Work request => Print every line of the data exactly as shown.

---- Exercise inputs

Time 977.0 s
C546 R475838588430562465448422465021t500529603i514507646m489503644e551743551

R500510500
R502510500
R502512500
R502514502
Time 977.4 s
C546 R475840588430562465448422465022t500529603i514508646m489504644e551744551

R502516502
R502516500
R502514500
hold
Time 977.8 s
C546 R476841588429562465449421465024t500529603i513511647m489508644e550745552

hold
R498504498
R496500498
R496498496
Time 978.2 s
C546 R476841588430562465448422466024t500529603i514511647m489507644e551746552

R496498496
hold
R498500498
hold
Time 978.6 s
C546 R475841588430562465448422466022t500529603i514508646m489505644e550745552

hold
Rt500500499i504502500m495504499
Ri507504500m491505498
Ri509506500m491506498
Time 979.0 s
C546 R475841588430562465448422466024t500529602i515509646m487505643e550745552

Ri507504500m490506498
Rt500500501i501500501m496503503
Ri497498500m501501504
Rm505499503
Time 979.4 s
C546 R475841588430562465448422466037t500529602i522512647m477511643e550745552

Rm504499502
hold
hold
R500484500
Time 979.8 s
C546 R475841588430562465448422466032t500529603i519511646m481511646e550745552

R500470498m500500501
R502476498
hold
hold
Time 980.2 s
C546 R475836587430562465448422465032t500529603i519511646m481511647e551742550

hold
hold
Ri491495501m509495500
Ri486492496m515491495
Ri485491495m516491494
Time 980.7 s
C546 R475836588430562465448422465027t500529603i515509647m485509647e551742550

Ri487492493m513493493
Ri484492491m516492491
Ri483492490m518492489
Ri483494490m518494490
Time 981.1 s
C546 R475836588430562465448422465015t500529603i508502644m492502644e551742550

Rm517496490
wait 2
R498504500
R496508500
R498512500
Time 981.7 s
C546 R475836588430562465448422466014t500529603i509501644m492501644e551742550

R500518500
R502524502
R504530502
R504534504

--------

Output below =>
Time 977.0 s
C546 R475838588430562465448422465021t500529603i514507646m489503644e551743551

R500510500
R502510500
R502512500
R502514502
Time 977.4 s
C546 R475840588430562465448422465022t500529603i514508646m489504644e551744551

R502516502
R502516500
R502514500
hold
Time 977.8 s
C546 R476841588429562465449421465024t500529603i513511647m489508644e550745552

hold
R498504498
R496500498
R496498496
Time 978.2 s
C546 R476841588430562465448422466024t500529603i514511647m489507644e551746552

R496498496
hold
R498500498
hold
Time 978.6 s
C546 R475841588430562465448422466022t500529603i514508646m489505644e550745552

hold
Rt500500499i504502500m495504499
Ri507504500m491505498
Ri509506500m491506498
Time 979.0 s
C546 R475841588430562465448422466024t500529602i515509646m487505643e550745552

Ri507504500m490506498
Rt500500501i501500501m496503503
Ri497498500m501501504
Rm505499503
Time 979.4 s
C546 R475841588430562465448422466037t500529602i522512647m477511643e550745552

Rm504499502
hold
hold
R500484500
Time 979.8 s
C546 R475841588430562465448422466032t500529603i519511646m481511646e550745552

R500470498m500500501
R502476498
hold
hold
Time 980.2 s
C546 R475836587430562465448422465032t500529603i519511646m481511647e551742550

hold
hold
Ri491495501m509495500
Ri486492496m515491495
Ri485491495m516491494
Time 980.7 s
C546 R475836588430562465448422465027t500529603i515509647m485509647e551742550

Ri487492493m513493493
Ri484492491m516492491
Ri483492490m518492489
Ri483494490m518494490
Time 981.1 s
C546 R475836588430562465448422465015t500529603i508502644m492502644e551742550

Rm517496490
wait 2
R498504500
R496508500
R498512500
Time 981.7 s
C546 R475836588430562465448422466014t500529603i509501644m492501644e551742550

R500518500
R502524502
R504530502
R504534504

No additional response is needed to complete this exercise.